Where are we? The pink-striped building with the Venetian-Gothic windows and the lion on the column may make you think of Venice, and rightly so, for this place was under Venetian governance for nearly 400 years. But it's Udine, in a northeastern corner of Italy, closer to Slovenia and Austria than to Venice. It was a stop during a car trip that began and ended in Zurich, circling through Austria and Hungary before continuing down to Italy and back up to Switzerland.
Our 1989 Sheboygan Symphony tour of Germany (see the previous two posts) ended at the Zurich Airport for a flight back to O'Hare, but a friend and fellow musician, Ellen Luebke, and I planned to extend our time in Europe with that drive. The only snag was that the car rental agency wouldn't allow an automatic-shift vehicle to be taken into Italy (too prone to being broken into, they said), so we had to take a stick shift. By this time, I'd learned to manage one, but Ellen couldn't, so I would have to be the sole driver. So, with our instruments (and my tux) shipped back with the SSO to Sheboygan, we headed eastward to Austria.

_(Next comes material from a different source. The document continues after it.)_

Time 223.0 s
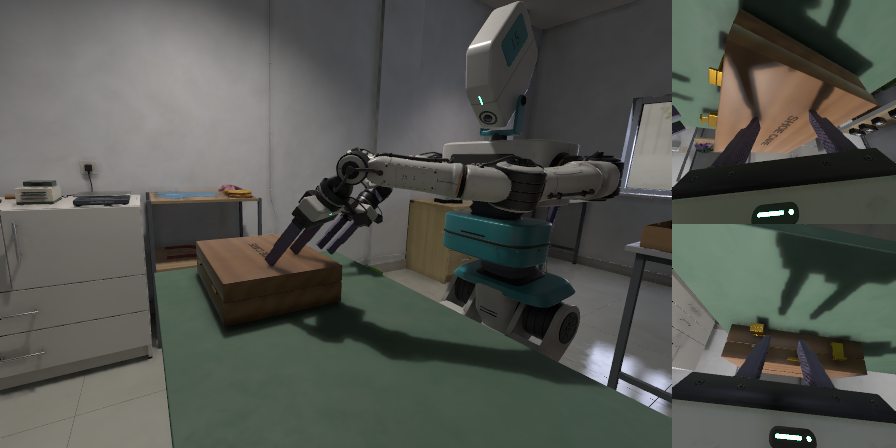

Our first overnight stay was just over the border in the very pleasant town of Feldkirch:
From there we continued on to Innsbruck, enjoying the Tyrolian vistas along the way:
Somewhere on this drive we saw this attractive house overgrown with vines and flowers:
I'd been in Innsbruck on my first European trip, in 1969 (see BOXES 36-37); this time we met up with a friend of mine, the art historian Mark Zucker, and his wife, Susan. (I'd ridden through central Italy with Mark in 1973: see BOXES 80-81.) I'm sorry I took no photos of the Zuckers in Innsbruck. As we continued on to Salzburg (which neither of us had ever visited), we passed a fantastically forbidding castle-fortress situated amidst the Alps:
Only now have I learned its name: Festung (Fortress) Hohenwerfen, built by the Archbishops of Salzburg in the 11th Century.
Salzburg is a great city for walking: fairly small and filled with handsome buildings, parks, fountains and views of the River Salzach and surrounding mountains. The next four photos show (1) the Chapter Fountain (Kapitelschwemme) with Hohensalzburg Castle standing above the town; (2) the Residenz Fountain with one side of the Cathedral behind it; (3) another McDonalds ironwork sign (not quite as beautiful as the one in Rothenburg I showed in BOXES 178-179); (4) a flowery garden with the Cathedral in the background and the Castle above it.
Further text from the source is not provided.